For developers and data scientists, there's also:
* [Go API](https://github.com/NVIDIA/aistore/tree/main/api) used in [CLI](/docs/cli.md) and [benchmarking tools](/docs/aisloader.md)
* [Python SDK](https://github.com/NVIDIA/aistore/tree/main/python/aistore/sdk) + [Reference Guide](/docs/python_sdk.md)
* [PyTorch integration](https://github.com/NVIDIA/aistore/tree/main/python/aistore/pytorch) and usage examples
* [Boto3 support](https://github.com/NVIDIA/aistore/tree/main/python/aistore/botocore_patch)## Quick Start
1. Read the [Getting Started Guide](/docs/getting_started.md) for a 5-minute local install, or
2. Run a [minimal](https://github.com/NVIDIA/aistore/tree/main/deploy/prod/docker/single) AIS cluster consisting of a single gateway and a single storage node, or
3. Clone the repo and run `make kill cli aisloader deploy` followed by `ais show cluster`---------------------
## Deployment options
AIS deployment options, as well as intended (development vs. production vs. first-time) usages, are all [summarized here](https://github.com/NVIDIA/aistore/blob/main/deploy/README.md).

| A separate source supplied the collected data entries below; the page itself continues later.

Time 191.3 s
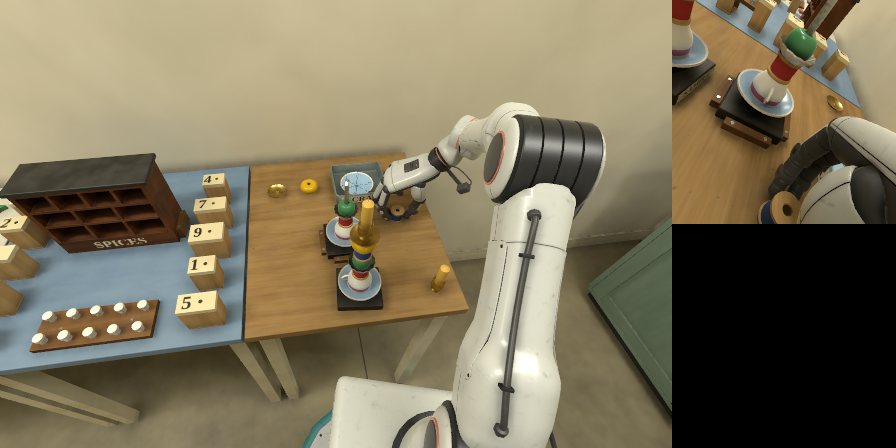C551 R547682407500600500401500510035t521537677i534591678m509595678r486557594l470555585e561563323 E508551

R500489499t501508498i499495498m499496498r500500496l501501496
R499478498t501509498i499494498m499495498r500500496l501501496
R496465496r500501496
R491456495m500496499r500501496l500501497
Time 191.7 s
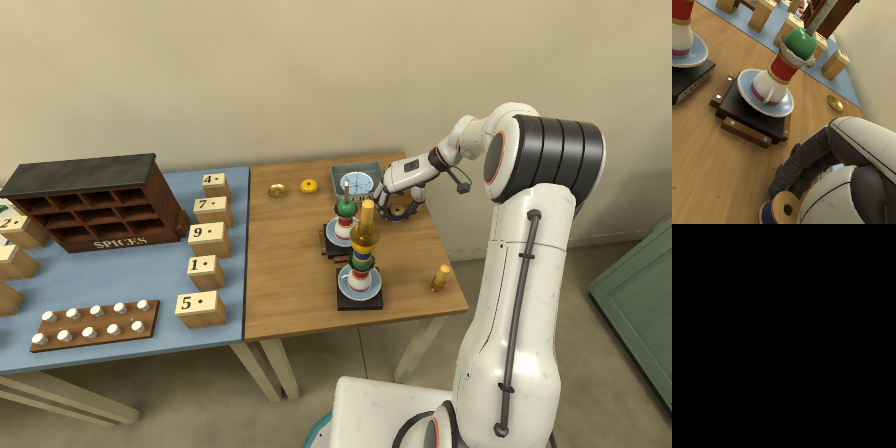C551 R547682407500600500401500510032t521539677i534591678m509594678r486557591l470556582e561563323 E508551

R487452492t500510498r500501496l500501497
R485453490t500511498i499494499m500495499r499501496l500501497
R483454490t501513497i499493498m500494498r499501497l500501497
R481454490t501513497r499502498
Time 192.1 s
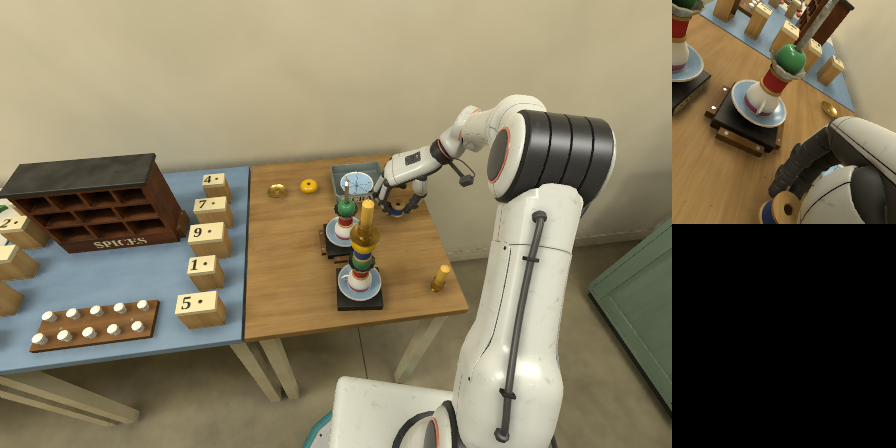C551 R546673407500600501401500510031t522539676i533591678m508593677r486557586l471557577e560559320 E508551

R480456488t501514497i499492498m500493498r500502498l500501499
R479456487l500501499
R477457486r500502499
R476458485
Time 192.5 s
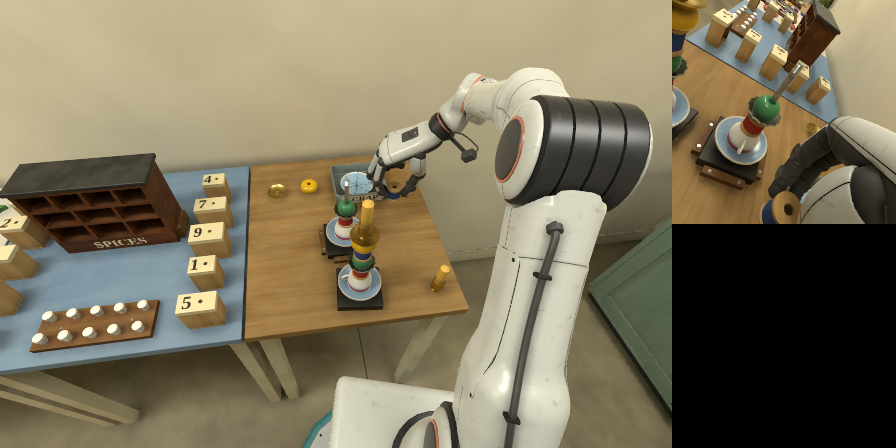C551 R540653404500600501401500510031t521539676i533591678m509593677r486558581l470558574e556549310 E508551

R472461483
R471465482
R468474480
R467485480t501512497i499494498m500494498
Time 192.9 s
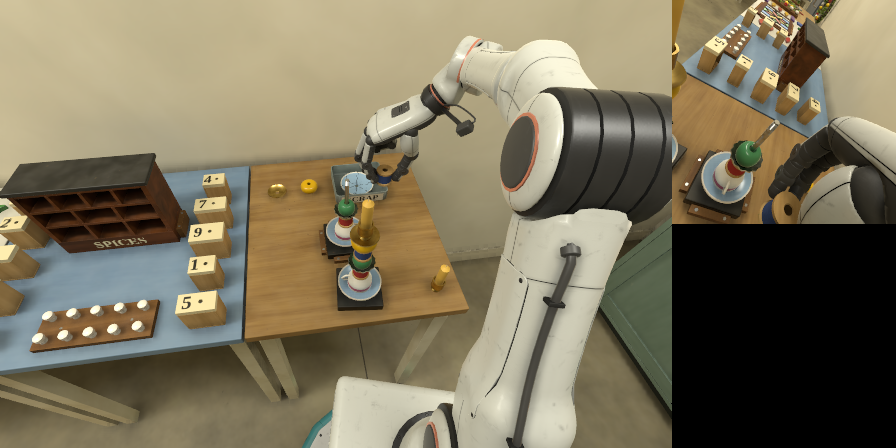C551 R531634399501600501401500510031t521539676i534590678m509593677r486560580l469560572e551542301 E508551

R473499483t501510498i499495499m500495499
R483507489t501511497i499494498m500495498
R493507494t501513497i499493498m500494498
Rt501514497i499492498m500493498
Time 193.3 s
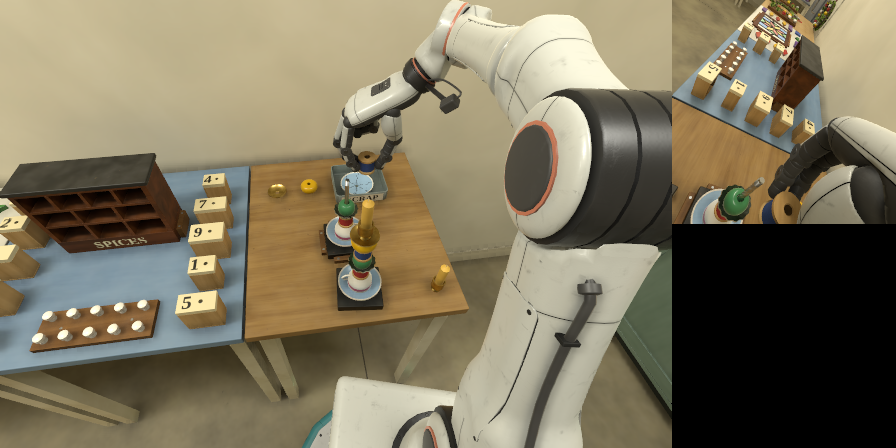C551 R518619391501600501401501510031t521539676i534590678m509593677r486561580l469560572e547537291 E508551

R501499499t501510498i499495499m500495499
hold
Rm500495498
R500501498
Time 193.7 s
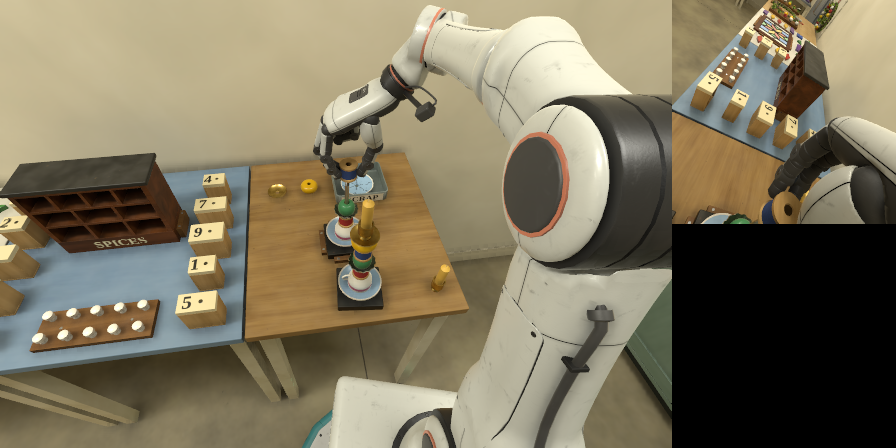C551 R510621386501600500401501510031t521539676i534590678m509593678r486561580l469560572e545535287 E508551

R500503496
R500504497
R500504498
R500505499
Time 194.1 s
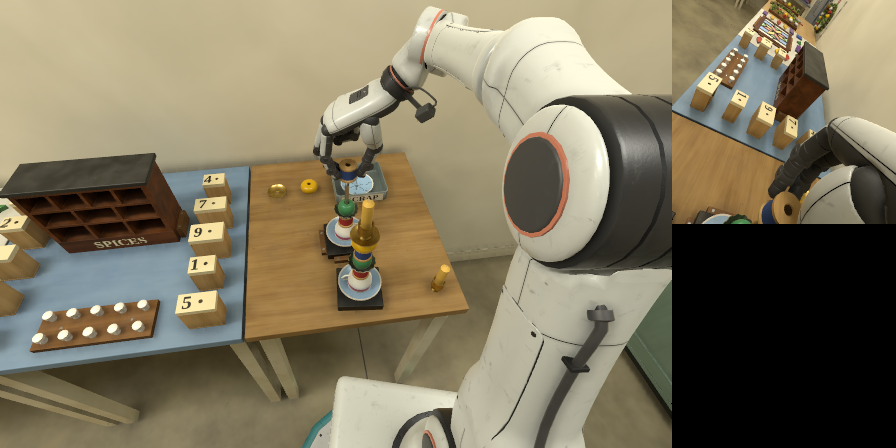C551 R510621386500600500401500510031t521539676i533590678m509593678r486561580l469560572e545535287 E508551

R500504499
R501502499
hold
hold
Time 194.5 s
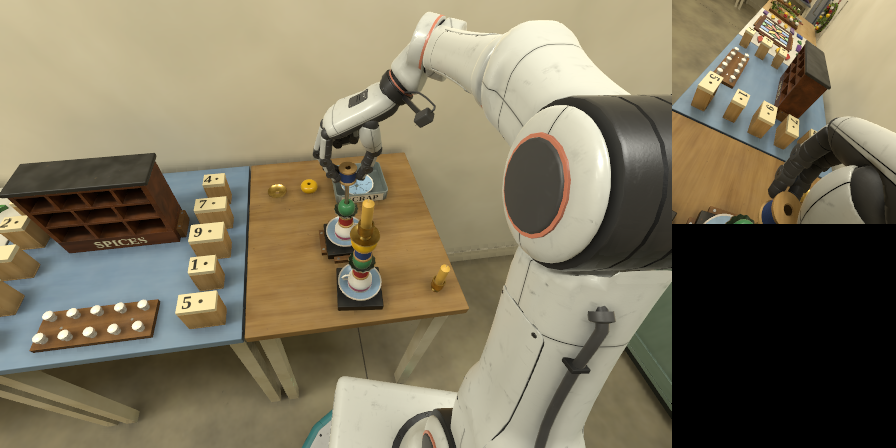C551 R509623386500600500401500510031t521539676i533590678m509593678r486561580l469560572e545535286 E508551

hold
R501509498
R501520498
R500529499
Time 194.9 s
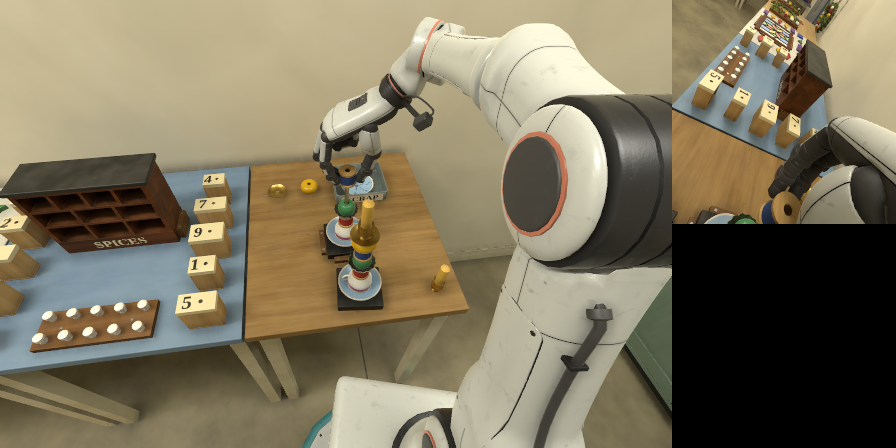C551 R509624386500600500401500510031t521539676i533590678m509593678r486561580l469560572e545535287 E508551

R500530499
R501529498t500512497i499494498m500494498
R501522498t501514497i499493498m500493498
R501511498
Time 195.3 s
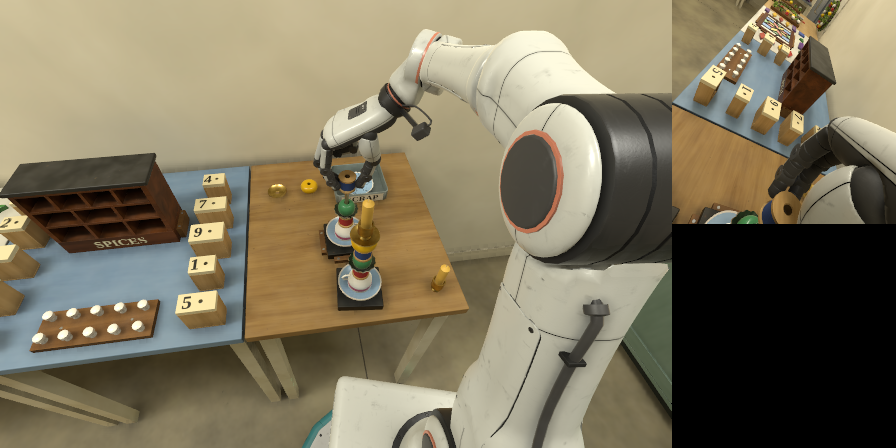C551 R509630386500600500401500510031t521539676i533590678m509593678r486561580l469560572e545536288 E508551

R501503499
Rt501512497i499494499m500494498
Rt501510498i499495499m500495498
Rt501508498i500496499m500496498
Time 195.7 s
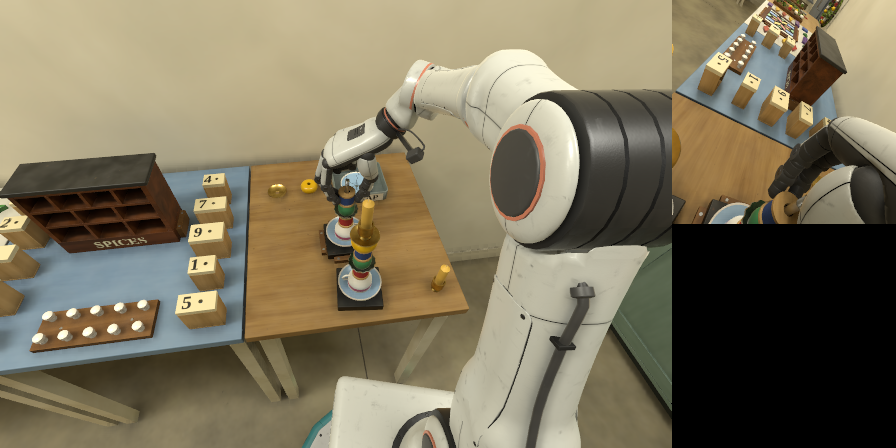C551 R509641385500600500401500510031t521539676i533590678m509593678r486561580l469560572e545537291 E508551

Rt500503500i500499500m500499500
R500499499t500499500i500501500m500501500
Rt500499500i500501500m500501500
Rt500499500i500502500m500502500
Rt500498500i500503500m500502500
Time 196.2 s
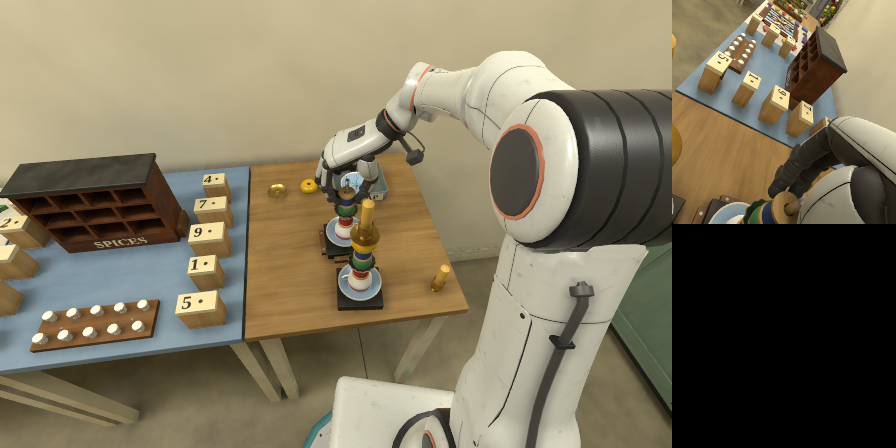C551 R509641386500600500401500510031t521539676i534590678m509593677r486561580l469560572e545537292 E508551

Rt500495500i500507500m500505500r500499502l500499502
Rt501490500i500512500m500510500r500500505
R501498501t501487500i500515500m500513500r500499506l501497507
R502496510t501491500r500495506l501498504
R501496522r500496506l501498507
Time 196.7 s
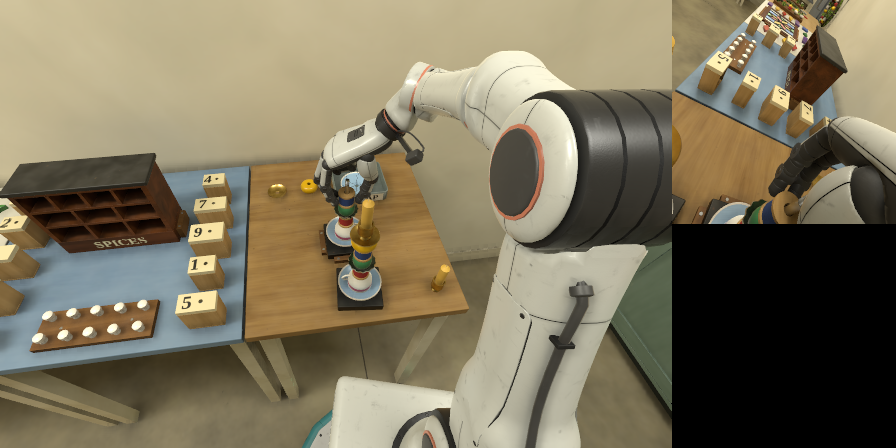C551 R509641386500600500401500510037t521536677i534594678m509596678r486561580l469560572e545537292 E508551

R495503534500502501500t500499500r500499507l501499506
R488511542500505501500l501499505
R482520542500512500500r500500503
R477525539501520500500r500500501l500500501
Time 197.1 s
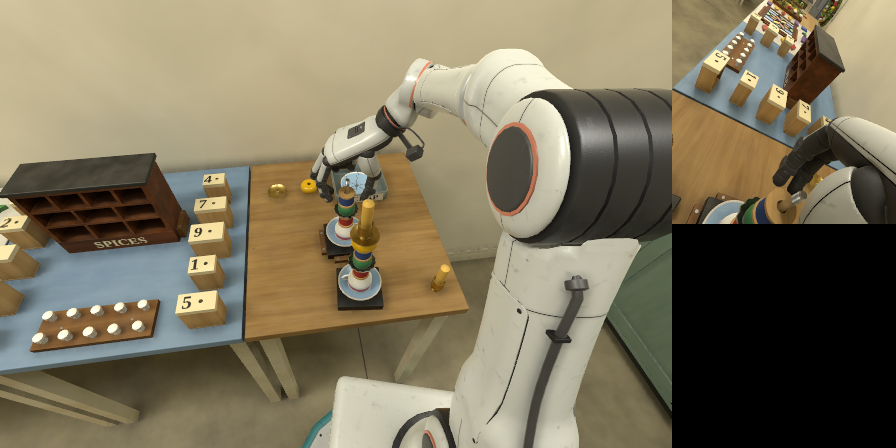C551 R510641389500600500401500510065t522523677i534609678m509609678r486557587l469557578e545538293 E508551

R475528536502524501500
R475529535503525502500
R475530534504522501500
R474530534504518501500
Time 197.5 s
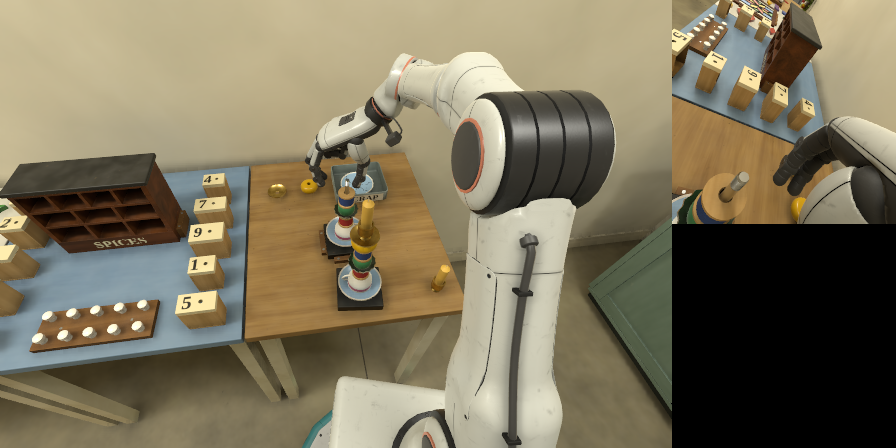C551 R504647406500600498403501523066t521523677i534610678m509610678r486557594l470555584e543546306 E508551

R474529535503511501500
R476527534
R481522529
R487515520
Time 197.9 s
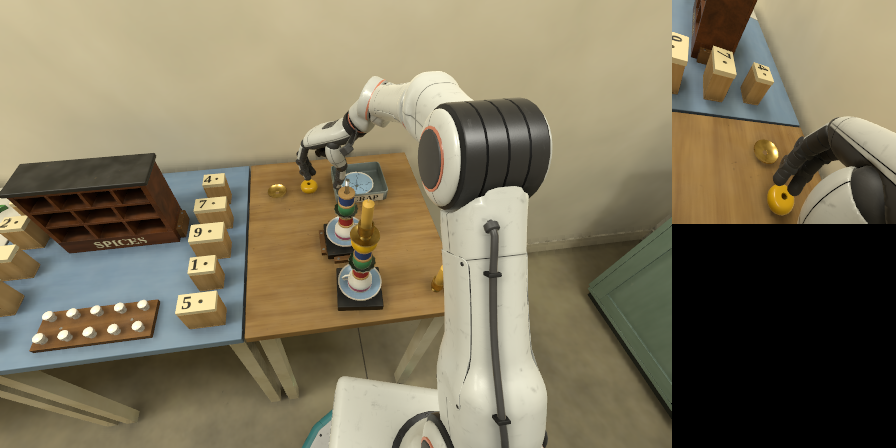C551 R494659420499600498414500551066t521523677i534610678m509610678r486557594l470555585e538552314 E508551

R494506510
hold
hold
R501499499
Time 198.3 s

Since the prerequisites essentially boil down to having Linux with a disk the deployment options range from [all-in-one container](https://github.com/NVIDIA/aistore/tree/main/deploy/prod/docker/single) to a petascale bare-metal cluster of any size, and from a single VM to multiple racks of high-end servers. Practical use cases require, of course, further consideration.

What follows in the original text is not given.